I'd only just sent you a blah blah about the throatie, and then I started reading the blogs.Fascinating stuff. My take on performing music is a bit different-I have always believed that drink & drugs can be( and I stress can be rather than are) really helpful in being able to let go of all that self-conscious rubbish, and become as one (Thats not new age, I promise) with your chosen instrument. I am also classically trained, and can advise that spliff and written music are not compatible as you can forget where u are when counting rests, but when it comes to the unwritten, can help massively with improvisation. Changing your state of consciousness is a great tool, but would agree that Tennents Super probably isn't the best way to go about it! I also have this perfect pitch thing,but after many years of thought realise that it isn't some god-given special talent, but a learned thing. After all, Middle A 440Hz was not there until someone invented the piano? If microtones make you wobbly, consider the notes in the Khoomii harmonic scale- Classical people had the notes altered to become the traditional western scale,but that is merely an artificial construct. As a kid, I never understood why the Flat 7th was ignored in formal western music- I only heard it in the blues,and it is a note that says so much (especially when in the context of a major scale, particularly against the major 3rd (which makes a lovely sharp 4th within itself). The classical fascists sharpened the 7th.I guess thats why the blues didn't come out of Europe. It's like having really important words missing from the language, and probably has major implications for how society has developed. I'm sure as a linguist you have a few thoughts about that,and would be most interested to hear them.Look fwd to your comments.

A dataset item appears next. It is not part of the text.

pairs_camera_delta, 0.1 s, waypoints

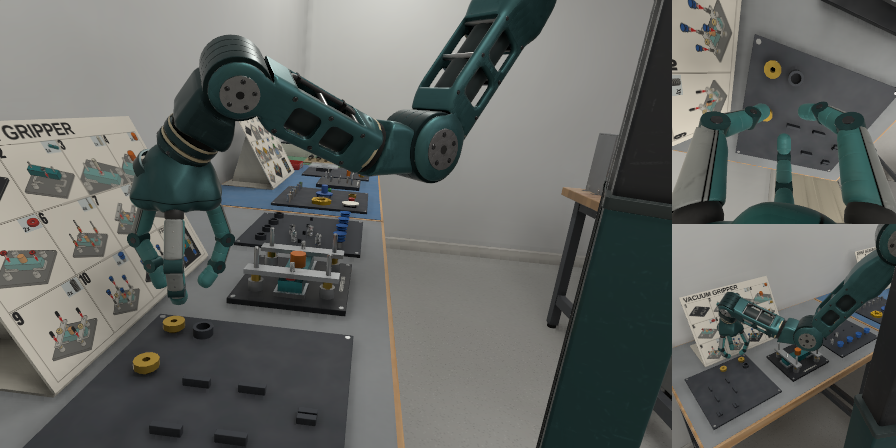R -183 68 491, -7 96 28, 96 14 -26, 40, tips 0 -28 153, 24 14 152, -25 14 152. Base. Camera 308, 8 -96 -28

August 13, 2004 | Unregistered CommenterPhil James
Thanks for your comments, Phil, food for thought indeed. As far as the words missing theory goes, I think the major (pun intended) effect is that musicians raised in a certain musical style find it difficult to talk to each other musically thereby maintaining the separateness of different musical styles. And like you say, that has implications in society, for instance the prevalence of certain social/ethnic groups in each genre of music, and the way this perpetuates itself (much like isolated linguistic groups). There's always a common musical language, but each group doesn't fully understand the other beyond the musical overlap, thereby maintaining their separateness.